R. La tentación siguió siendo constante, pero yo ya estaba demasiado profundamente contaminado por el escepticismo: desde el punto de vista teórico, pero también por temperamento. No hay nada que hacer: la tentación existe, pero nada más. Siempre hubo en mí una vocación religiosa, en realidad más mística que religiosa. Me es imposible tener fe, igual que me es imposible no pensar en la fe. Pero la negación siempre triunfa. Hay en mí una especie de placer negativo y perverso del rechazo. Me he movido toda la vida entre la necesidad de creer y la imposibilidad de creer.
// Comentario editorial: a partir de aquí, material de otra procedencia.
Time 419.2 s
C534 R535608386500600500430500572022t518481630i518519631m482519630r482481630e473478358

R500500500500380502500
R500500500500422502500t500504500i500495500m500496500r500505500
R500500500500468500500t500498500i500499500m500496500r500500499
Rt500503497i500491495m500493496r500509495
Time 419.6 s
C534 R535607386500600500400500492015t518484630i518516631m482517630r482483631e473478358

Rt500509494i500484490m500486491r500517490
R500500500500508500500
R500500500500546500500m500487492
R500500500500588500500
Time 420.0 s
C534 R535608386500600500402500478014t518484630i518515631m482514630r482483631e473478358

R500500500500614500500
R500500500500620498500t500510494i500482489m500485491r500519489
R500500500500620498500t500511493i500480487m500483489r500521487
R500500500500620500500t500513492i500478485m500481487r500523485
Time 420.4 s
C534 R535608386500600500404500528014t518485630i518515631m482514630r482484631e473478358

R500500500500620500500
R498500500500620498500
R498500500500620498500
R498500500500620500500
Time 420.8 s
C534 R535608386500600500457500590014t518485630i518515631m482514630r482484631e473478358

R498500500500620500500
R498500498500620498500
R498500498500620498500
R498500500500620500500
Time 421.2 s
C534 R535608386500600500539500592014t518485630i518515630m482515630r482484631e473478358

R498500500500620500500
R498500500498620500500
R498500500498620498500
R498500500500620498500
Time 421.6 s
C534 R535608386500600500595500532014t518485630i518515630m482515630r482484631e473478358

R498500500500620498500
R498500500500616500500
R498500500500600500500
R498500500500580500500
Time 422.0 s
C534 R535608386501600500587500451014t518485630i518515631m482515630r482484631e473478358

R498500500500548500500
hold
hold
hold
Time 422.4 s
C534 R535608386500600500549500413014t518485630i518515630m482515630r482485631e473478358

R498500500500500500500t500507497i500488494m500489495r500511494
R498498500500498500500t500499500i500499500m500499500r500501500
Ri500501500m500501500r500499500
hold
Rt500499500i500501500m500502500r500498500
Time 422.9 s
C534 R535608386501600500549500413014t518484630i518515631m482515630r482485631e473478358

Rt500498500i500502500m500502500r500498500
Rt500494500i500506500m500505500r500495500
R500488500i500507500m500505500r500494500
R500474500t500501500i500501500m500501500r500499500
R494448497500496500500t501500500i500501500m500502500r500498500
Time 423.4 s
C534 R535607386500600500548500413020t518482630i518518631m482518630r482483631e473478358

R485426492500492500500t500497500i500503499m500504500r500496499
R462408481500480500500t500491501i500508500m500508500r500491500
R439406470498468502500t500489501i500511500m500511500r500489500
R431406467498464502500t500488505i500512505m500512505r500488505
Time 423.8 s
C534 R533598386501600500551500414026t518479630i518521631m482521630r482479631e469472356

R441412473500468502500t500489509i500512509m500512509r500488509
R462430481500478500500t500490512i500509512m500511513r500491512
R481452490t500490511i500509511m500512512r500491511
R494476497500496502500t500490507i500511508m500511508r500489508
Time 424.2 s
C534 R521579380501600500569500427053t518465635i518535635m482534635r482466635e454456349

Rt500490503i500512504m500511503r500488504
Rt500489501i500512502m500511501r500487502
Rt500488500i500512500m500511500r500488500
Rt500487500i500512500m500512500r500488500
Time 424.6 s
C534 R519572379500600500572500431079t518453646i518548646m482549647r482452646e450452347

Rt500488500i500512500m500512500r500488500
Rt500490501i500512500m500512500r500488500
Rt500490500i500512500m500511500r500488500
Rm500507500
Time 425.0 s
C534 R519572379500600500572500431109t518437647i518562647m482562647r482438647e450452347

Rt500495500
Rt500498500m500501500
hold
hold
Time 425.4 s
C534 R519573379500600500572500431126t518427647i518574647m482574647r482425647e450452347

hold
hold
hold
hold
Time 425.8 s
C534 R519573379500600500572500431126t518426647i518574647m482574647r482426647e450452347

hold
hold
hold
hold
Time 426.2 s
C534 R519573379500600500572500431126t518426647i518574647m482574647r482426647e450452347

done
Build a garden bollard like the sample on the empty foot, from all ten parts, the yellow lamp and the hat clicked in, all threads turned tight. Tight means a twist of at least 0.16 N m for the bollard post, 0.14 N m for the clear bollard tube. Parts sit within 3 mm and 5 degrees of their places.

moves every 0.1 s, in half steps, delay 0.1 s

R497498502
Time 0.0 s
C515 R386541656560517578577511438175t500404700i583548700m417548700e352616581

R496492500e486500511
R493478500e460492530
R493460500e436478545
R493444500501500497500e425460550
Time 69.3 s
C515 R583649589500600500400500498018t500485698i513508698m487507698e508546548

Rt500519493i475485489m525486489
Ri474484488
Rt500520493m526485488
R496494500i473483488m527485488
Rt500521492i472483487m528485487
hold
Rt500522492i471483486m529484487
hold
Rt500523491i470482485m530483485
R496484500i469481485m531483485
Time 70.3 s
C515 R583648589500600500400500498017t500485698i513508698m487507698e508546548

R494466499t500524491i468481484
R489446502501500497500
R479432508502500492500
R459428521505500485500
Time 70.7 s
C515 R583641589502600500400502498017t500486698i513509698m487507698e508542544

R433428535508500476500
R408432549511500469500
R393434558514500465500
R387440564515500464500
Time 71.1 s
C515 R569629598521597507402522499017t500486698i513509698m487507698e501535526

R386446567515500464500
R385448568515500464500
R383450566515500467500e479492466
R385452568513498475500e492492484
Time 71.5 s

Esa es la razón de que me interesen tanto los seres religiosos, los santos, los que llegaron hasta el final de su tentación. Por mi parte, tuve que resignarme, porque decididamente no estoy hecho para creer. Mi temperamento es tal que en él la negación siempre ha sido más fuerte que la afirmación. Es mi lado demoníaco, si quiere. Y por eso tampoco conseguí nunca creer profundamente en nada. Me habría gustado, pero no pude. Sin embargo... Mire, le hablaba de la reacción indignada de Mircea Eliade tras la publicación de De lágrimas y de santos. Pues nunca dejé de pensar que yo era, religiosamente hablando, mucho más ponderado que él. Y desde el principio. Porque para él, la religión era un objeto, y no una lucha...digamos con Dios. En mi opinión, Eliade nunca fue un ser religioso. Si lo hubiera sido, no se habría ocupado de todos esos dioses. Quien posee una sensibilidad religiosa no se pasa la vida enumerando los dioses, haciendo inventario. No se imagina uno a un erudito arrodillándose. Siempre he visto en la historia de las religiones la negación misma de la religión. Es algo seguro, no creo equivocarme en ello.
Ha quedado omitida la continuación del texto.